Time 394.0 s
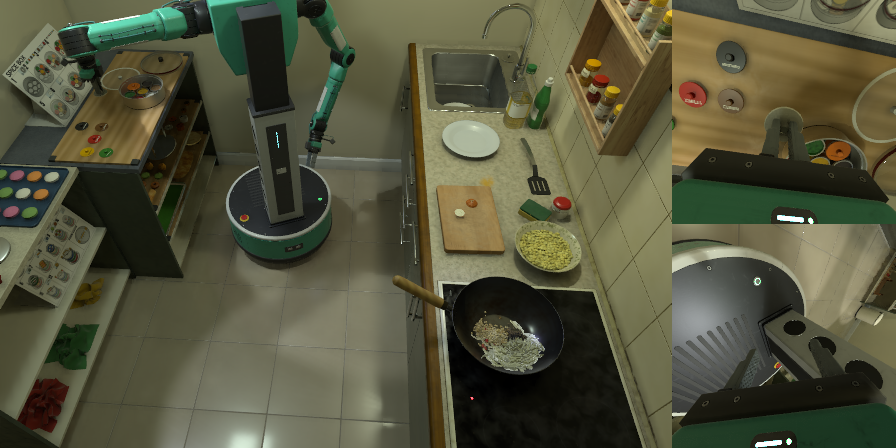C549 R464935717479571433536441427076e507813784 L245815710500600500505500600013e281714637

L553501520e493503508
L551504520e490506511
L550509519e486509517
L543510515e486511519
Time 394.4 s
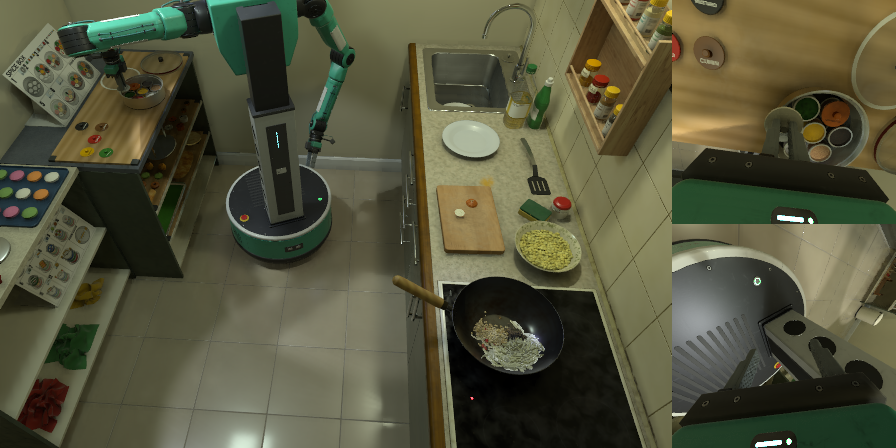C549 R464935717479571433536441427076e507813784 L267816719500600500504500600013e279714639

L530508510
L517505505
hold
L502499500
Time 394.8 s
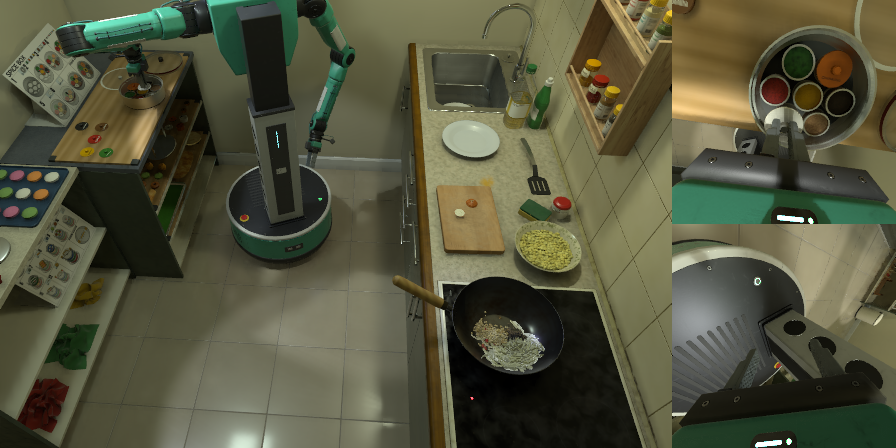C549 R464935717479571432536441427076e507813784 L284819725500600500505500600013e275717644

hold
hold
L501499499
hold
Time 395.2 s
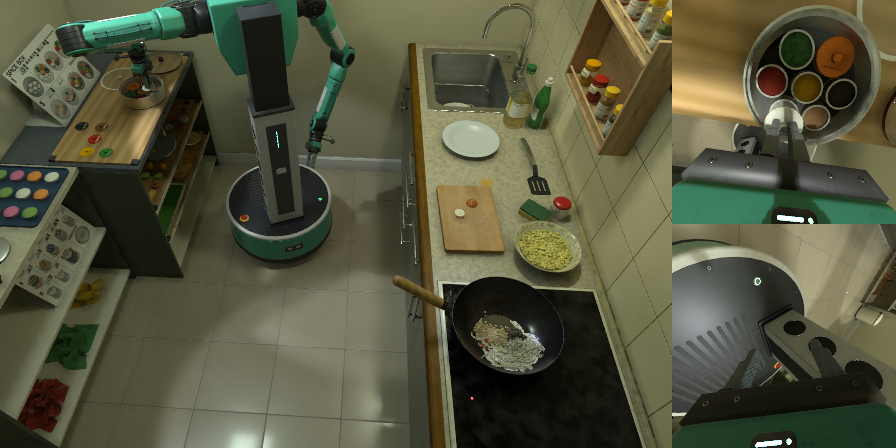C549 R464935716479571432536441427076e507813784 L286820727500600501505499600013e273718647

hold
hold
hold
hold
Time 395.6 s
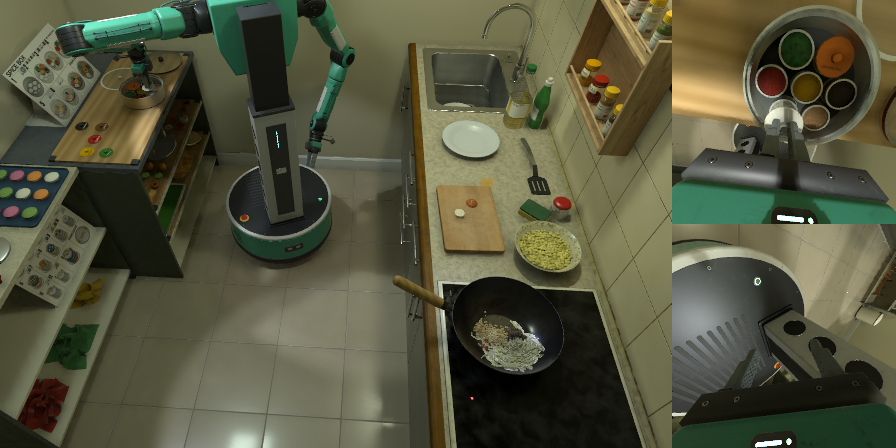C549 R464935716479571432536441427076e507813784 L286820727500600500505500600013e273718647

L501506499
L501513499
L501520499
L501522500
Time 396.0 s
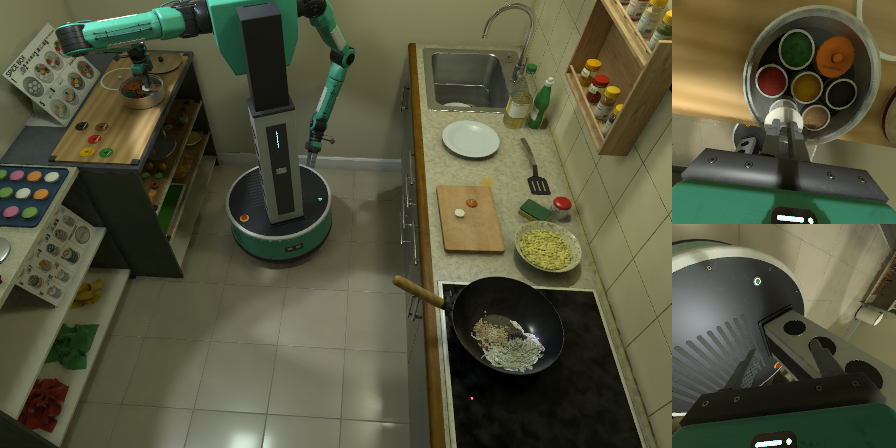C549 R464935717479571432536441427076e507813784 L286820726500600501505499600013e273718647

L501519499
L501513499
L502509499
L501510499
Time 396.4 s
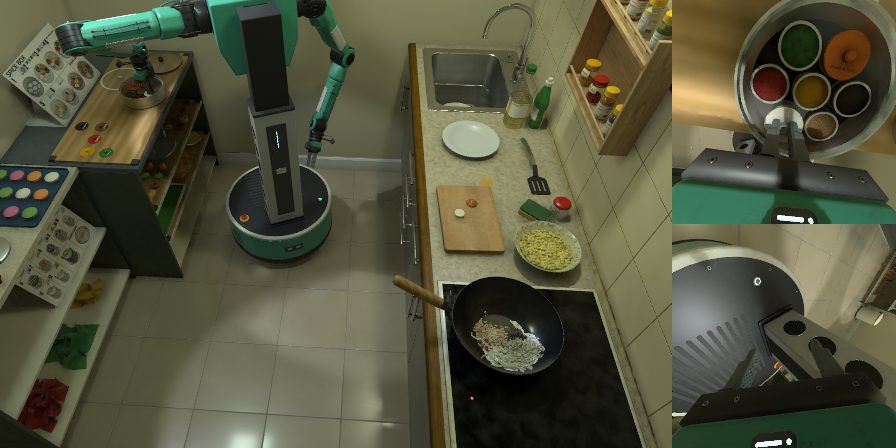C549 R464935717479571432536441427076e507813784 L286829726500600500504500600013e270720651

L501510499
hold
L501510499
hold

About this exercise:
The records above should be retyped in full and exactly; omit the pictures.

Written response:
Time 394.0 s
C549 R464935717479571433536441427076e507813784 L245815710500600500505500600013e281714637

L553501520e493503508
L551504520e490506511
L550509519e486509517
L543510515e486511519
Time 394.4 s
C549 R464935717479571433536441427076e507813784 L267816719500600500504500600013e279714639

L530508510
L517505505
hold
L502499500
Time 394.8 s
C549 R464935717479571432536441427076e507813784 L284819725500600500505500600013e275717644

hold
hold
L501499499
hold
Time 395.2 s
C549 R464935716479571432536441427076e507813784 L286820727500600501505499600013e273718647

hold
hold
hold
hold
Time 395.6 s
C549 R464935716479571432536441427076e507813784 L286820727500600500505500600013e273718647

L501506499
L501513499
L501520499
L501522500
Time 396.0 s
C549 R464935717479571432536441427076e507813784 L286820726500600501505499600013e273718647

L501519499
L501513499
L502509499
L501510499
Time 396.4 s
C549 R464935717479571432536441427076e507813784 L286829726500600500504500600013e270720651

L501510499
hold
L501510499
hold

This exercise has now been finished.